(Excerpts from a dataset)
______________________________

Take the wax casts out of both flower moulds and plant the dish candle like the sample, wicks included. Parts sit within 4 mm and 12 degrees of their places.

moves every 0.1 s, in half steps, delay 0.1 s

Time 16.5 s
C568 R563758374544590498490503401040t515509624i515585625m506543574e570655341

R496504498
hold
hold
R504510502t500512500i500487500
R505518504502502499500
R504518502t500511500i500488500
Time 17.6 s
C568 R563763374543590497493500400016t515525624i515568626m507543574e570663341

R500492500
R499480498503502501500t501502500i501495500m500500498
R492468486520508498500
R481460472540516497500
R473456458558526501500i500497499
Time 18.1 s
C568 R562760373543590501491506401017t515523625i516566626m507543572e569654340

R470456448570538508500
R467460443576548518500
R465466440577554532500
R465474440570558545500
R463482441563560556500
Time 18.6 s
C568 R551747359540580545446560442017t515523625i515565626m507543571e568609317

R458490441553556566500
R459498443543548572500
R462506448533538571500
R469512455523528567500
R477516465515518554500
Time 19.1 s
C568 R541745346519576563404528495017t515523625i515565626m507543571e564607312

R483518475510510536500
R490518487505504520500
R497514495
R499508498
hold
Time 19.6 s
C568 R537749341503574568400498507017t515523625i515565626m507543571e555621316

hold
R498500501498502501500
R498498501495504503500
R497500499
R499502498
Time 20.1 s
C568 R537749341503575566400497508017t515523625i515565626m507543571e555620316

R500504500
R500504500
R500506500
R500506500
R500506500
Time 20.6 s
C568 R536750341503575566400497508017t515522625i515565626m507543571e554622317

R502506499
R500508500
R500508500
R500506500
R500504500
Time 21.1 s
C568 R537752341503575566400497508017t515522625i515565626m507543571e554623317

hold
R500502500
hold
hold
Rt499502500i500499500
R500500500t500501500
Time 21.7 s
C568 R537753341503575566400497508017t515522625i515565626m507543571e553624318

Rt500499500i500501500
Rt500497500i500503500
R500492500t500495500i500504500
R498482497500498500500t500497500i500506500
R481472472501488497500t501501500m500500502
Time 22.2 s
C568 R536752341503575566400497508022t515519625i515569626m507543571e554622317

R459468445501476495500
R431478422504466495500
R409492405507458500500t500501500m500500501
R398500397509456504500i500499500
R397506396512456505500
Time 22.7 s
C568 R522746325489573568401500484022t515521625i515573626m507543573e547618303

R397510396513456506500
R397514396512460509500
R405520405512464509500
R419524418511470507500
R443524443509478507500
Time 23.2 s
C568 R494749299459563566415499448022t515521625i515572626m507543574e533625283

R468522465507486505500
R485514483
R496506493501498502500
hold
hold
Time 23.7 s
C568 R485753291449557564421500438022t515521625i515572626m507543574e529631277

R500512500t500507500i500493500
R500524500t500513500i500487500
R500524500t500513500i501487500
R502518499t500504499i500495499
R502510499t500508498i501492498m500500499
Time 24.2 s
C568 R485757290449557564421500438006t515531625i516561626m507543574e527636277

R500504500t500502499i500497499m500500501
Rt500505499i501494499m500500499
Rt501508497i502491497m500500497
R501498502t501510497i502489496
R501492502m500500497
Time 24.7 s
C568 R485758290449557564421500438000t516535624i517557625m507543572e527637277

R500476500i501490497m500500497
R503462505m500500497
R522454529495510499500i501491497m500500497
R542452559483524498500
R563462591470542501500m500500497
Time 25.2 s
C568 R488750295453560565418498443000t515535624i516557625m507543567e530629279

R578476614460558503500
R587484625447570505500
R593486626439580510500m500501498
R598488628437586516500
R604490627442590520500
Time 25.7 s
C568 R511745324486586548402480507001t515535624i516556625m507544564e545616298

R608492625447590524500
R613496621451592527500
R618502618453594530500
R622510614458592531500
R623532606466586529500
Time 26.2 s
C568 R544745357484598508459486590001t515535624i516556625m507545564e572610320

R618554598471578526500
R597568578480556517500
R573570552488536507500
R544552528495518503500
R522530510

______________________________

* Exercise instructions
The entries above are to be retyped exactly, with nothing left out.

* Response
Take the wax casts out of both flower moulds and plant the dish candle like the sample, wicks included. Parts sit within 4 mm and 12 degrees of their places.

moves every 0.1 s, in half steps, delay 0.1 s

Time 16.5 s
C568 R563758374544590498490503401040t515509624i515585625m506543574e570655341

R496504498
hold
hold
R504510502t500512500i500487500
R505518504502502499500
R504518502t500511500i500488500
Time 17.6 s
C568 R563763374543590497493500400016t515525624i515568626m507543574e570663341

R500492500
R499480498503502501500t501502500i501495500m500500498
R492468486520508498500
R481460472540516497500
R473456458558526501500i500497499
Time 18.1 s
C568 R562760373543590501491506401017t515523625i516566626m507543572e569654340

R470456448570538508500
R467460443576548518500
R465466440577554532500
R465474440570558545500
R463482441563560556500
Time 18.6 s
C568 R551747359540580545446560442017t515523625i515565626m507543571e568609317

R458490441553556566500
R459498443543548572500
R462506448533538571500
R469512455523528567500
R477516465515518554500
Time 19.1 s
C568 R541745346519576563404528495017t515523625i515565626m507543571e564607312

R483518475510510536500
R490518487505504520500
R497514495
R499508498
hold
Time 19.6 s
C568 R537749341503574568400498507017t515523625i515565626m507543571e555621316

hold
R498500501498502501500
R498498501495504503500
R497500499
R499502498
Time 20.1 s
C568 R537749341503575566400497508017t515523625i515565626m507543571e555620316

R500504500
R500504500
R500506500
R500506500
R500506500
Time 20.6 s
C568 R536750341503575566400497508017t515522625i515565626m507543571e554622317

R502506499
R500508500
R500508500
R500506500
R500504500
Time 21.1 s
C568 R537752341503575566400497508017t515522625i515565626m507543571e554623317

hold
R500502500
hold
hold
Rt499502500i500499500
R500500500t500501500
Time 21.7 s
C568 R537753341503575566400497508017t515522625i515565626m507543571e553624318

Rt500499500i500501500
Rt500497500i500503500
R500492500t500495500i500504500
R498482497500498500500t500497500i500506500
R481472472501488497500t501501500m500500502
Time 22.2 s
C568 R536752341503575566400497508022t515519625i515569626m507543571e554622317

R459468445501476495500
R431478422504466495500
R409492405507458500500t500501500m500500501
R398500397509456504500i500499500
R397506396512456505500
Time 22.7 s
C568 R522746325489573568401500484022t515521625i515573626m507543573e547618303

R397510396513456506500
R397514396512460509500
R405520405512464509500
R419524418511470507500
R443524443509478507500
Time 23.2 s
C568 R494749299459563566415499448022t515521625i515572626m507543574e533625283

R468522465507486505500
R485514483
R496506493501498502500
hold
hold
Time 23.7 s
C568 R485753291449557564421500438022t515521625i515572626m507543574e529631277

R500512500t500507500i500493500
R500524500t500513500i500487500
R500524500t500513500i501487500
R502518499t500504499i500495499
R502510499t500508498i501492498m500500499
Time 24.2 s
C568 R485757290449557564421500438006t515531625i516561626m507543574e527636277

R500504500t500502499i500497499m500500501
Rt500505499i501494499m500500499
Rt501508497i502491497m500500497
R501498502t501510497i502489496
R501492502m500500497
Time 24.7 s
C568 R485758290449557564421500438000t516535624i517557625m507543572e527637277

R500476500i501490497m500500497
R503462505m500500497
R522454529495510499500i501491497m500500497
R542452559483524498500
R563462591470542501500m500500497
Time 25.2 s
C568 R488750295453560565418498443000t515535624i516557625m507543567e530629279

R578476614460558503500
R587484625447570505500
R593486626439580510500m500501498
R598488628437586516500
R604490627442590520500
Time 25.7 s
C568 R511745324486586548402480507001t515535624i516556625m507544564e545616298

R608492625447590524500
R613496621451592527500
R618502618453594530500
R622510614458592531500
R623532606466586529500
Time 26.2 s
C568 R544745357484598508459486590001t515535624i516556625m507545564e572610320

R618554598471578526500
R597568578480556517500
R573570552488536507500
R544552528495518503500
R522530510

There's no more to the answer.